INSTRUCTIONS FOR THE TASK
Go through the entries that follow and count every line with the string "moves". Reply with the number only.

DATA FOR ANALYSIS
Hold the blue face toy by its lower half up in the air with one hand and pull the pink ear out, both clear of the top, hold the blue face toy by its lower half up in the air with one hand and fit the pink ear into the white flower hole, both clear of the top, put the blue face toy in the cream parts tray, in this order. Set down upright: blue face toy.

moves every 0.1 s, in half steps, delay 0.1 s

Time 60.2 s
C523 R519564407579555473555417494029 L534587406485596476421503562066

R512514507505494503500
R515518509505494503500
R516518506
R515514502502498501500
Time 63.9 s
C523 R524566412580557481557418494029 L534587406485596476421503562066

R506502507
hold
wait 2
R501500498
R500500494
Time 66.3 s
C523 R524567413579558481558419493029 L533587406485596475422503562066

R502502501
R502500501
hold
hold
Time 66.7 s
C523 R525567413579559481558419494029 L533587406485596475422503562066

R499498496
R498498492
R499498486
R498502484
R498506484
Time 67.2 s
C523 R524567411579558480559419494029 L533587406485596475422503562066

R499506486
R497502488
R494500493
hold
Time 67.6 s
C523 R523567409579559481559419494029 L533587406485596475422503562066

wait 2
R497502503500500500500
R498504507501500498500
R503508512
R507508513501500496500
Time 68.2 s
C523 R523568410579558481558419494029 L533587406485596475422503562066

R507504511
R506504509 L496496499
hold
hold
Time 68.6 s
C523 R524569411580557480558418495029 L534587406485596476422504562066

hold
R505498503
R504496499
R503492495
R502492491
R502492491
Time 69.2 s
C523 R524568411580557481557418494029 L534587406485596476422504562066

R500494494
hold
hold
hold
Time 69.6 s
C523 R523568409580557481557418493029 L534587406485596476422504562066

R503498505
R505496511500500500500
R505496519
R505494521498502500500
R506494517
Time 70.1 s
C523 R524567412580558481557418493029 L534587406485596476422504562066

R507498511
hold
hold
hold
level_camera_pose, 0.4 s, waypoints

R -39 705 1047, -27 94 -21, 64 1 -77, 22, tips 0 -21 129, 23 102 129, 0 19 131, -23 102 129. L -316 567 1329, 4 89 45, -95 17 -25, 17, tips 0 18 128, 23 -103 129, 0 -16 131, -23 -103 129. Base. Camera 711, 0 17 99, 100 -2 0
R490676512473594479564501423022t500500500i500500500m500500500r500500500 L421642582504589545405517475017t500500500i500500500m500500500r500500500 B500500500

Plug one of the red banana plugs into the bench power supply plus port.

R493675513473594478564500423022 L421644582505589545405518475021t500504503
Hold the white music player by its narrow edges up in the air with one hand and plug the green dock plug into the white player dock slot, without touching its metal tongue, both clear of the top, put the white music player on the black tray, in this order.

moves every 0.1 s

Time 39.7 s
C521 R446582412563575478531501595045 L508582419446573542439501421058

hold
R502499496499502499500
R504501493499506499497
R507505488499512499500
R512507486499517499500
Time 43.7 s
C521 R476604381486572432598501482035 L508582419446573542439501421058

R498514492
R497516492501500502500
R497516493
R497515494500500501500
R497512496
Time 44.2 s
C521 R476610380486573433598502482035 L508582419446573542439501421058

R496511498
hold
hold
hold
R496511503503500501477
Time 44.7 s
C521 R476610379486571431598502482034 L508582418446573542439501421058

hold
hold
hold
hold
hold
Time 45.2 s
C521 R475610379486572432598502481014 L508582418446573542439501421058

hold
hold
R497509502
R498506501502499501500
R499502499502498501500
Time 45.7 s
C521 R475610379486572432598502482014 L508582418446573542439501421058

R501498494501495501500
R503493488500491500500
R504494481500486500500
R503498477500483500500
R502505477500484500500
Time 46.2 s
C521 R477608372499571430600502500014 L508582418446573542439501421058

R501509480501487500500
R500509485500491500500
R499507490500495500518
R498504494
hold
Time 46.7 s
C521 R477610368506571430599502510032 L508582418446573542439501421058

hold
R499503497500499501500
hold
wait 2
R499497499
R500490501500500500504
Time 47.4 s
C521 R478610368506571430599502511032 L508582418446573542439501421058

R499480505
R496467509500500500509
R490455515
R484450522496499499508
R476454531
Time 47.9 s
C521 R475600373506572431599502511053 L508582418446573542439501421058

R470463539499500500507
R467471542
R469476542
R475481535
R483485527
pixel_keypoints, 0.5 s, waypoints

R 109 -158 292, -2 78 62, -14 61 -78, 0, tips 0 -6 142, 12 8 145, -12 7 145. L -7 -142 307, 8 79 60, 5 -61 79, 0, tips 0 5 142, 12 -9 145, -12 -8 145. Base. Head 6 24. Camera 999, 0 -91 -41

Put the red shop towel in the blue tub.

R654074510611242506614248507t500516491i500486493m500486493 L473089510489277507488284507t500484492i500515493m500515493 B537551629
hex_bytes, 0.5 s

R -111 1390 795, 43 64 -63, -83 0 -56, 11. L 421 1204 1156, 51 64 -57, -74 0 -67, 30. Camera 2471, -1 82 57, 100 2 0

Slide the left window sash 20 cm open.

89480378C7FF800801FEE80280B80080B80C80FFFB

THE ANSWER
2